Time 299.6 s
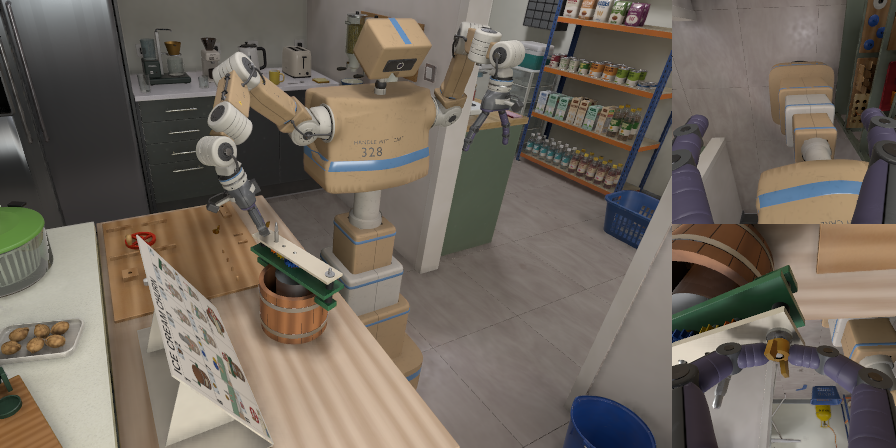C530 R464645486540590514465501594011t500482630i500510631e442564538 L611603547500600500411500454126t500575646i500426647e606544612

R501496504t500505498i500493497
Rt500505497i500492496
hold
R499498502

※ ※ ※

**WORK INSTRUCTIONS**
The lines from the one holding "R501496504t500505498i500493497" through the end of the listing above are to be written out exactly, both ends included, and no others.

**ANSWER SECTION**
R501496504t500505498i500493497
Rt500505497i500492496
hold
R499498502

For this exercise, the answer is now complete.